Questions related to the safety of DNA vaccines remain unresolved. The possibility that foreign DNA could integrate into the host chromosome and induce neoplastic changes or other cellular alterations has been suggested. It has also been suggested that DNA introduced into the body by this method of vaccination might induce anti-DNA antibodies to the recipient's own DNA.
Reverse vaccinology
The availability of genome sequences for many infectious agents offers the possibility of identifying target genes that can code for relevant proteins, thereby providing an opportunity for the rational selection of vaccine candidates. This novel approach, termed reverse vaccinology, can be combined with immunological procedures to optimize epitope prediction, leading to the development of DNA vaccines. A limitation of reverse vaccinology is that the strain of organism selected may not be representative of the genetic diversity of the species. Comparison of the genomes of several different strains of bacteria indicates that important differences exist among different strains of the same bacterial species. Accordingly, it may be necessary to evaluate genome sequences from multiple strains of a microbial pathogen to identify appropriate targets for vaccine production.

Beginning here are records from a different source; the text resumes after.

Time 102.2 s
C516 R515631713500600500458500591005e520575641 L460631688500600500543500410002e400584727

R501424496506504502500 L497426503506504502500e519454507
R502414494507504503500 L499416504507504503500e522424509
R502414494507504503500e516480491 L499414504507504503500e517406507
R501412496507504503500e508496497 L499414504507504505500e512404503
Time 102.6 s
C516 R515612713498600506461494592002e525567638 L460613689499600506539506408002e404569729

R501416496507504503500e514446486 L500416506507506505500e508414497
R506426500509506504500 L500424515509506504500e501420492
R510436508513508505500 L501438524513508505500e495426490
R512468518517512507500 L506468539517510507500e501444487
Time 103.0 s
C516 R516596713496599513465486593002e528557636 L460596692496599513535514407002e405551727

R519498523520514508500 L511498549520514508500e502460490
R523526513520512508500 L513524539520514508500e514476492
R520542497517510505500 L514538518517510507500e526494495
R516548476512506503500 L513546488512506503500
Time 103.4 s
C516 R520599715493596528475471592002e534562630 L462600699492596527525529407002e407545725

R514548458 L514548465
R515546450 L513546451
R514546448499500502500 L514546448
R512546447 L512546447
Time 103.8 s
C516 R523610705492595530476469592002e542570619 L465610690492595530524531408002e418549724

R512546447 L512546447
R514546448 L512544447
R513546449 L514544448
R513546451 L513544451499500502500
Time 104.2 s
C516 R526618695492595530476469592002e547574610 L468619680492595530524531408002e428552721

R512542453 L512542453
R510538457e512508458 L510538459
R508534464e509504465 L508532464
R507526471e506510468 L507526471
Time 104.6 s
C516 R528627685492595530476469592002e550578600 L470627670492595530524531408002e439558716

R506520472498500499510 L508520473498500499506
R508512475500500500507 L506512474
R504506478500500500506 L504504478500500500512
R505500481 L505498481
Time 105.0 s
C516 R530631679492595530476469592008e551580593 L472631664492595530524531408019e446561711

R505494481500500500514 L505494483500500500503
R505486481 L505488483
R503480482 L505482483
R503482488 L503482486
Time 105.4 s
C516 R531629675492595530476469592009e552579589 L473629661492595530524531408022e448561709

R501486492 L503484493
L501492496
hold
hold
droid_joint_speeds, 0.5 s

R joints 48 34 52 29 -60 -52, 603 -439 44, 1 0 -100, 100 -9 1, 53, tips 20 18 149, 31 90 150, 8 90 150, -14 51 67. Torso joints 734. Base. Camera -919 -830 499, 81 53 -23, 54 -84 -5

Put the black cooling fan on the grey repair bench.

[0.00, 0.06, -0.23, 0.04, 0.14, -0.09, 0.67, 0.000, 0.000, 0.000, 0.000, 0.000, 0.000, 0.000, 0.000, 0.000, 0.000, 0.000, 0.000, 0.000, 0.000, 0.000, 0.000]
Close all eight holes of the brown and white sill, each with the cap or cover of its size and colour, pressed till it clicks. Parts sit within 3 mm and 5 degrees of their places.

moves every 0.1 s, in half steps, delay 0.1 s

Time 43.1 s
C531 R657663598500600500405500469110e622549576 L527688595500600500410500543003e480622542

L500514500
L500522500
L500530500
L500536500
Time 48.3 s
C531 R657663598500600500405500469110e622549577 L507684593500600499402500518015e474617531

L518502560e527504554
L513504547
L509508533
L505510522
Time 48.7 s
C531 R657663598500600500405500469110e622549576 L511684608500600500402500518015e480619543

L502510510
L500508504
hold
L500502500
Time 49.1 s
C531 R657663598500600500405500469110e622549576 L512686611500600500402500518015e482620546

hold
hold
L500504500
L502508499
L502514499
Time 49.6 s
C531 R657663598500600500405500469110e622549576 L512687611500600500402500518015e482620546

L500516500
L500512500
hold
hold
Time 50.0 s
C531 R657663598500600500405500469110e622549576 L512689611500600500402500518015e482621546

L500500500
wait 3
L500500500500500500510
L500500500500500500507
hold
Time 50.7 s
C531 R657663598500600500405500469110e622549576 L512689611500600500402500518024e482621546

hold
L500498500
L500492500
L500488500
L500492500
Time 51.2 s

Adverse reactions following vaccination
Undesirable reactions to vaccination may occur as a consequence of contamination of the vaccine during manufacture, reconstitution or administration. These adverse reactions may include allergic responses to vaccine components, especially protein from tissue culture fluids or chick embryo sources. Reactions at the injection site may follow introduction of pyogenic bacteria into the tissues. Granulomas at the injection site may result from the type of adjuvant present in a vaccine. There may be a risk of immunosuppression following administration of some live vaccines to particular breeds of animals (Box 78.1).
Vaccination failure
The outcome of vaccination is determined by many factors, some related to vaccine composition and others related to characteristics of the animals receiving the vaccine. Vaccine-related factors that can contribute to vaccination failure include inherent characteristics of the vaccine and problems with reconstitution and administration. Animal-related factors include the possibility of animals incubating the disease at time of vaccination, neutralization of live viral vaccines by colostral antibodies and immunosuppression caused by drugs or infectious agents.